As far as I know this is the usual definition of NP-complete. It is for example the definition used in Computational Complexity by Christos H. Papadimitriou and I regard that as a more or less authorative work. (I give instructions for a course on computational complexity from this book.) However, I'm not sure why you think this is incompatible with the definition of NP-hard as it is now given in the article. As far as the alternative approach described at the end of NP-complete is concerned, I am not familiar with that approach and I'm not sure I completely understand the definition that is given there. I'll go and see if I can find something about it. -- Jan Hidders 23:00 Dec 18, 2002 (UTC)
PS. Interesting links:

The difference is the following: NP-Complete is usually defined as those NP problems C such that any NP problem P can be polynomial time reduced to C, in the sense that there's a polynomial time computable function f which turns instances of P into instances of C. This is also the definition employed by our NP-Complete article. Now, by employing our definition of NP-hard, the intersection of NP-hard and NP is a (possibly) slightly different set: it is the set of all NP problems C such that any NP problem P can be solved in polynomial time given an oracle for C. Such an oracle can be called multiple times in the course of solving an instance of P, while the polynomial-time-reducible approach from above pretty much requires that the oracle be called only once, as the last statement of your program.

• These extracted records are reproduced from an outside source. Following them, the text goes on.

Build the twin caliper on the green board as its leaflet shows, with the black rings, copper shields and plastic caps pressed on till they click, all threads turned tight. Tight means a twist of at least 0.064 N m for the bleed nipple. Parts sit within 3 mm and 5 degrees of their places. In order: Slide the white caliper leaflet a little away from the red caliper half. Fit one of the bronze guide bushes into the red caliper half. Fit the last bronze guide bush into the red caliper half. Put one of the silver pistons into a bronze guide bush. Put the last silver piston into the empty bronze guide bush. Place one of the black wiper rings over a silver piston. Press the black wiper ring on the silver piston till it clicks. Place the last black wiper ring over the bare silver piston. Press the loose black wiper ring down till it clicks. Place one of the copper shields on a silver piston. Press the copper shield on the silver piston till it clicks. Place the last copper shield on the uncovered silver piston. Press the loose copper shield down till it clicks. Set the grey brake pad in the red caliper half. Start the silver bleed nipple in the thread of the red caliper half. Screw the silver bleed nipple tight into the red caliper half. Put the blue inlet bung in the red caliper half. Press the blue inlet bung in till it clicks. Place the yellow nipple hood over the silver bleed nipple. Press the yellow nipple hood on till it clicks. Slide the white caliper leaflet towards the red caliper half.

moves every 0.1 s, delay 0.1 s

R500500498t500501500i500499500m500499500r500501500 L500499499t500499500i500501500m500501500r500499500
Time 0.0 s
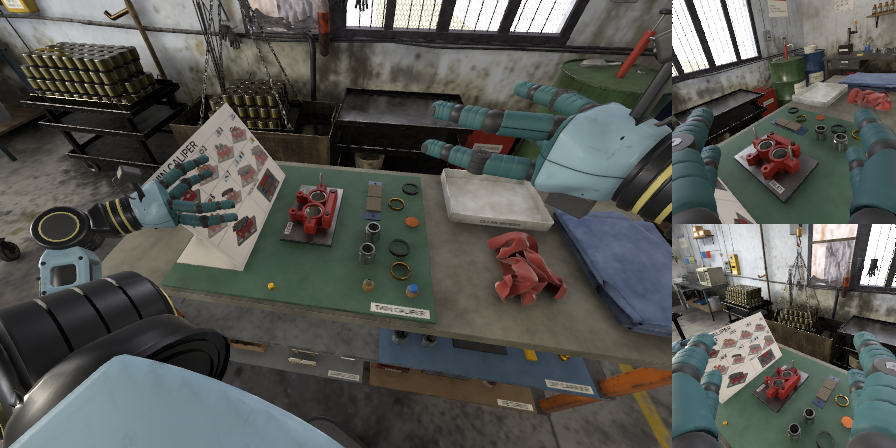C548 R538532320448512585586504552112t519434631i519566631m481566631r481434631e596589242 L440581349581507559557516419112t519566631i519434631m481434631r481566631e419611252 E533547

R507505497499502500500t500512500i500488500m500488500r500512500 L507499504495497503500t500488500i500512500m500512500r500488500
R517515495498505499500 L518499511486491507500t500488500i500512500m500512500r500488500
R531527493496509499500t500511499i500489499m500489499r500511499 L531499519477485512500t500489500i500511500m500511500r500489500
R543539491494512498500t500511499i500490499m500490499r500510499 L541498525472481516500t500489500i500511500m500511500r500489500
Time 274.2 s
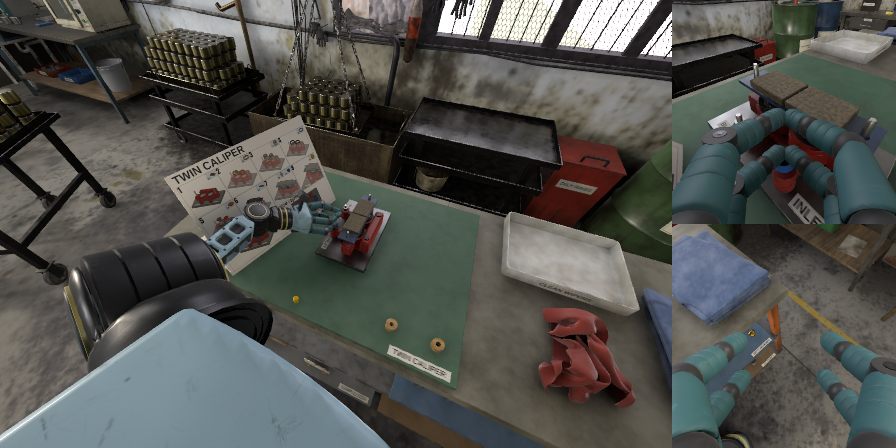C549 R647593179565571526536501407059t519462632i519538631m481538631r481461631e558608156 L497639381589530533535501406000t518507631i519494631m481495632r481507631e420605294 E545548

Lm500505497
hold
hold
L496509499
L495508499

The last link above (lec4hand.ps) makes the same point, and does therefore not define NP-complete as the intersection of NP-hard and NP. AxelBoldt 19:46 Dec 19, 2002 (UTC)

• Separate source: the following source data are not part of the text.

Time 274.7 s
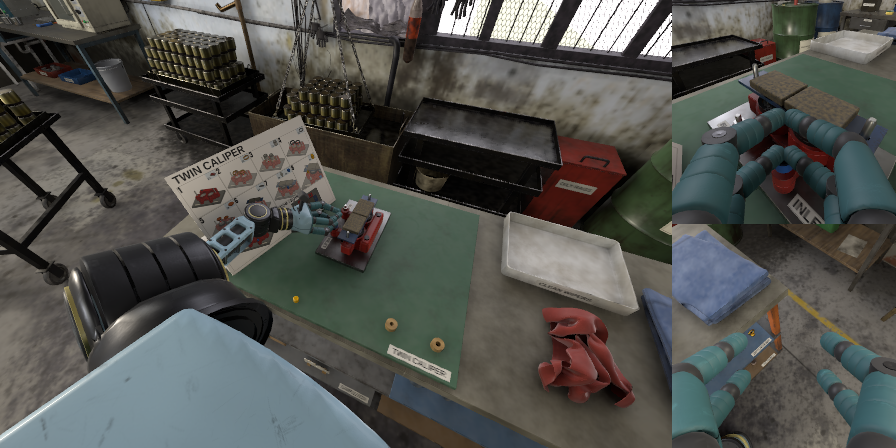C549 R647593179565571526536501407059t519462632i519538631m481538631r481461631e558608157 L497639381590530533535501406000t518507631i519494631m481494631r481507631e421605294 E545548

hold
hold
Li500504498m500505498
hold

My mistake. I forgot to look at the definition in the article we are supposed to be discussing here. The definition in NP-hard is not what I would consider the most common one, that is the one with polytime many-one reductions, but we should probably also mention the oracle-based definition. I'll get on it. -- Jan Hidders 20:31 Dec 19, 2002 (UTC)
If we want to allow non-decision problems for NP-hard, which seems to be standard, then I don't see a way to define it without oracles though. AxelBoldt 22:20 Dec 19, 2002 (UTC)
AFAIK that is not usual. The only place I know where this happens is in Garey and Johnson's Computers and Intractability and they admit explicitly on page 120 (in section 5.2 on "A Terminological History") that their definition is a generalization of the usual one for decision problems. They also state there that both definitions (the one with Cook reductions and the one with Karp reductions) appear in the literature and neither one of them seems to predominate. It is my own experience that the one with Karp reductions is more common so I have made that now "the" definition and moved the other definition to the end. Note that there are a few ways in which Cook reductions are "problematic". For example, co-NP-hard and NP-hard become the same (but Donald Knuth considered that actually an advantage) and we don't know if NP is closed under Cook reductions. -- Jan Hidders 10:38 Dec 20, 2002 (UTC)

We still have a problem with the definitions. NP-equivalent assumes that NP-hard is a class of general problems, not decision problems. What is the common way to define NP-equivalent? We probably should also check all the pages that link to NP-hard. AxelBoldt 00:45 Jan 24, 2003 (UTC)

The term NP-easy and NP-equivalent were introduced by Garey and Johnson (along with their definition of NP-hard) as classes of search problems. They define NP-equivalent as the intersection of NP-hard and NP-easy. To make things a bit more confusing Papadimitriou calls search problems function problems (even though they do not concern not areally functions) and defines classes such as FP and FNP (and FP-complete and FNP-complete). By the way such problems seem to be what is meant with the definiton of problem at the beginning of decision problem although the definition there is not strict enough for my taste. Anyway, I'm a bit busy at the moment, so I'll get back on this. -- Jan Hidders 13:18 Jan 24, 2003 (UTC)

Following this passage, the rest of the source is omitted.